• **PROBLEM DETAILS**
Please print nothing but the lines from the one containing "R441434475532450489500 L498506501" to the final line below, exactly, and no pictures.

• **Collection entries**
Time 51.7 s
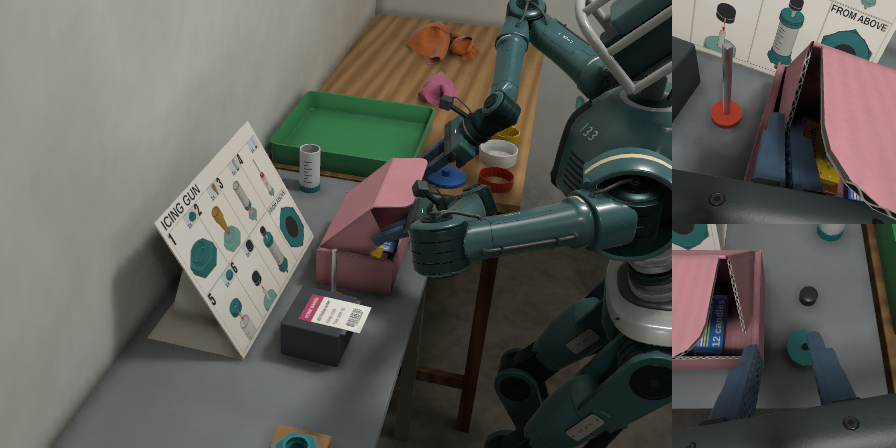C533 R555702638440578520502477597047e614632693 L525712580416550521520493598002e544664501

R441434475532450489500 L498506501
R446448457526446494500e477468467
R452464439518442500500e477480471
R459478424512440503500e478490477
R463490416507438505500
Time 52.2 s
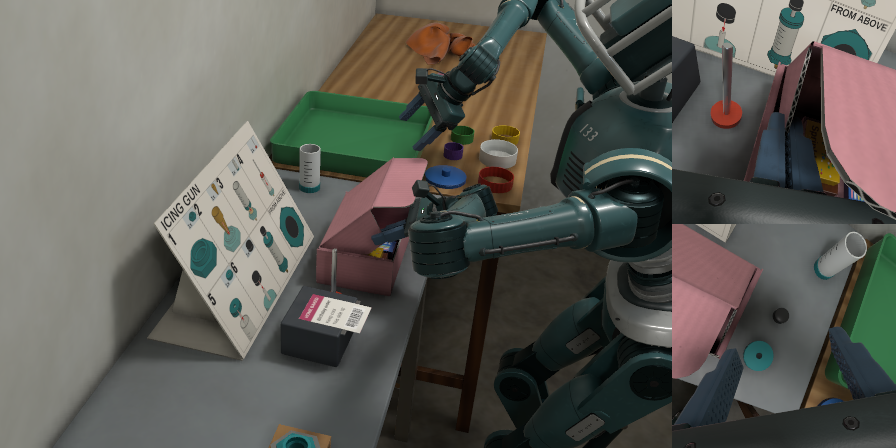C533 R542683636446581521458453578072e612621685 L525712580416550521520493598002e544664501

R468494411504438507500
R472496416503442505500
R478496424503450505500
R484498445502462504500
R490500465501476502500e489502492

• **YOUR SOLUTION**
R441434475532450489500 L498506501
R446448457526446494500e477468467
R452464439518442500500e477480471
R459478424512440503500e478490477
R463490416507438505500
Time 52.2 s
C533 R542683636446581521458453578072e612621685 L525712580416550521520493598002e544664501

R468494411504438507500
R472496416503442505500
R478496424503450505500
R484498445502462504500
R490500465501476502500e489502492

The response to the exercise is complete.